Showcase Combines Poetry and Performance

This year’s Outspoken Winter Showcase was a joyous celebration of poetry as art.

Thirteen upper school students in Outspoken, the School’s spoken word performing group, shared their latest work with the community on Friday, February 3, in the Experimental Theater. 

Esme Talenfeld ’23, Outspoken co-chair, was “excited to explore both poetry and performance, experimenting with physicality, vocal technique, meter and rhyme.”

Talenfeld, who wrote and performed “Sonnets for the Sake of Themselves” and “To-Do List For a Poem About Love,” noted that though the poets had very different styles and subject matter, “there were some recurring themes: identity and gender, self-actualization, love, childhood friendships and anxiety.”

“My poems played with performance more than they did with narrative,” explained Viviana Simon ’24, Outspoken co-chair. “‘Fortune’ was about the bonds of marriage and the consideration of a wife as capital, as an asset. I wrote ‘A Bloodhound Knows’ trying to capture a feeling of frenzy juxtaposed with calm.”

Faculty advisor and upper school English teacher Miriam Emery was impressed with the students’ creative displays of personal expression.
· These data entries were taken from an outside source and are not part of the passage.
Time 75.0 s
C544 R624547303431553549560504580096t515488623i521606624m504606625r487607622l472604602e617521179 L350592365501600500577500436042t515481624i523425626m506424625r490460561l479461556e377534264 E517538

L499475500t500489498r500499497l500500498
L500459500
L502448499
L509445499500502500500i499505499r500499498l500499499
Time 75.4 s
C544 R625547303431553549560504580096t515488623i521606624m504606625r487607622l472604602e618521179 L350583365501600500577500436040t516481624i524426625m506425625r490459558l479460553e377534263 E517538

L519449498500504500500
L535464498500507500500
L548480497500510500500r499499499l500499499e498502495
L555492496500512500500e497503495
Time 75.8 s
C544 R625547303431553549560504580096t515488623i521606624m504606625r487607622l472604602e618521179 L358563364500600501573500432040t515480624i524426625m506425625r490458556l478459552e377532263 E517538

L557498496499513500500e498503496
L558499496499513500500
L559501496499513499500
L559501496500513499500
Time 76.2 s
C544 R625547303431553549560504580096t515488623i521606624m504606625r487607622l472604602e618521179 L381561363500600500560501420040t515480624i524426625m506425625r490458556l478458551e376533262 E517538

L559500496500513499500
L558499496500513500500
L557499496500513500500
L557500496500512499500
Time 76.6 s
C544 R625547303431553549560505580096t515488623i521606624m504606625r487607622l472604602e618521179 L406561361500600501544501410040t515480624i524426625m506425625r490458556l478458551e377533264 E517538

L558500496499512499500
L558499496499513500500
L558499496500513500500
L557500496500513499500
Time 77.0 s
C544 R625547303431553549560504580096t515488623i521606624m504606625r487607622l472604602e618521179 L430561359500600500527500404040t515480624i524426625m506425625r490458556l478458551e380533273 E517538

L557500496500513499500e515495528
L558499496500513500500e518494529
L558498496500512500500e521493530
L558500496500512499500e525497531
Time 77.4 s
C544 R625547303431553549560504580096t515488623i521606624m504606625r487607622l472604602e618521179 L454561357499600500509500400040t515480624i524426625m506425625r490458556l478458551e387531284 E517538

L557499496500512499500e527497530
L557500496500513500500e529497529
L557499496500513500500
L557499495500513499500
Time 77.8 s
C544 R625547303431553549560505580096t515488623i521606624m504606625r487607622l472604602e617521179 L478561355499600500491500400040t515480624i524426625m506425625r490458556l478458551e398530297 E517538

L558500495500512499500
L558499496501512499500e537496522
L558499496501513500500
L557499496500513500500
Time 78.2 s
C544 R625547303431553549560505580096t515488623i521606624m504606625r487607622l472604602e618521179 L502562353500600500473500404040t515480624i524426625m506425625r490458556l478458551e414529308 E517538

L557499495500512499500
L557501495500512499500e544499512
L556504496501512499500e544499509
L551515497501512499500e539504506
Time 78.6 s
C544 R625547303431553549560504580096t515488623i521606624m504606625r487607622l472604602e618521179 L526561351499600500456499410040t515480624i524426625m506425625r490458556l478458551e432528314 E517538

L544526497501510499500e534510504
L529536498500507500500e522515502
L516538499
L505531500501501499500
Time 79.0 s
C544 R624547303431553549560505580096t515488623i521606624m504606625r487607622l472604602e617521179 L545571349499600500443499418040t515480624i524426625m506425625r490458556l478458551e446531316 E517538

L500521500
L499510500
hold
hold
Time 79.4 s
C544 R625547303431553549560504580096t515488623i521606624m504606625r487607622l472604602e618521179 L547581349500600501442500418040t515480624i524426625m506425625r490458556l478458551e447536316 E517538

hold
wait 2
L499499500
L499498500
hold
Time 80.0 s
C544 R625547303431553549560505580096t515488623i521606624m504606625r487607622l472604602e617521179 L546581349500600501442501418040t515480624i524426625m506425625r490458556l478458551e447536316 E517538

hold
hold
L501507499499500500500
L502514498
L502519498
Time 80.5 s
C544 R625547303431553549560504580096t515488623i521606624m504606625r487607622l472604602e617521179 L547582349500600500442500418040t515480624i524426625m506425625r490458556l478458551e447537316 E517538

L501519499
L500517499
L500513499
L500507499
She was not alone. “There was a sense of wonder and awe within the audience — and even many tears were shed by people in the theater, since the poetry and the performances were so moving,” Emery said.

Simon acknowledged the powerful connections felt that night. “We formed a bond with the audience right away, and it made expressing our candid emotions that much more gratifying because we could see our intensity of feeling mirrored in the audience,” she said.